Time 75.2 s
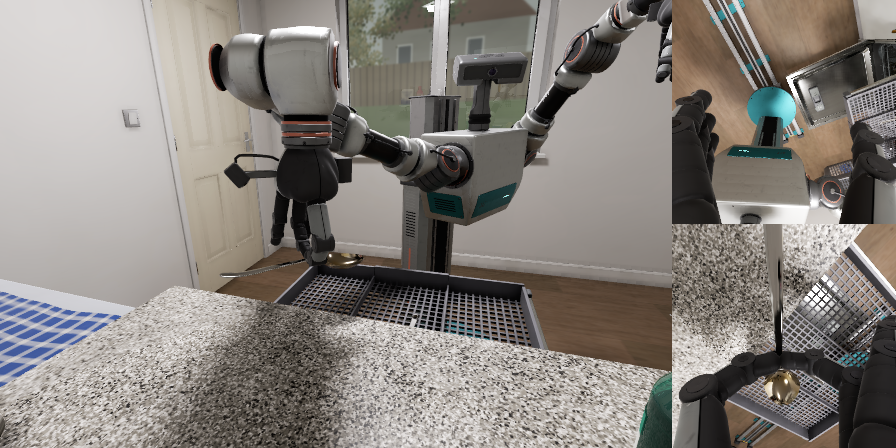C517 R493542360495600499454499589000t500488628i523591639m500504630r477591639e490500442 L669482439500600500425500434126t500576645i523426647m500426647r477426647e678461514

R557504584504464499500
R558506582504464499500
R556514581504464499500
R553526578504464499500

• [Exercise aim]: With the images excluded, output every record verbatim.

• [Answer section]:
Time 75.2 s
C517 R493542360495600499454499589000t500488628i523591639m500504630r477591639e490500442 L669482439500600500425500434126t500576645i523426647m500426647r477426647e678461514

R557504584504464499500
R558506582504464499500
R556514581504464499500
R553526578504464499500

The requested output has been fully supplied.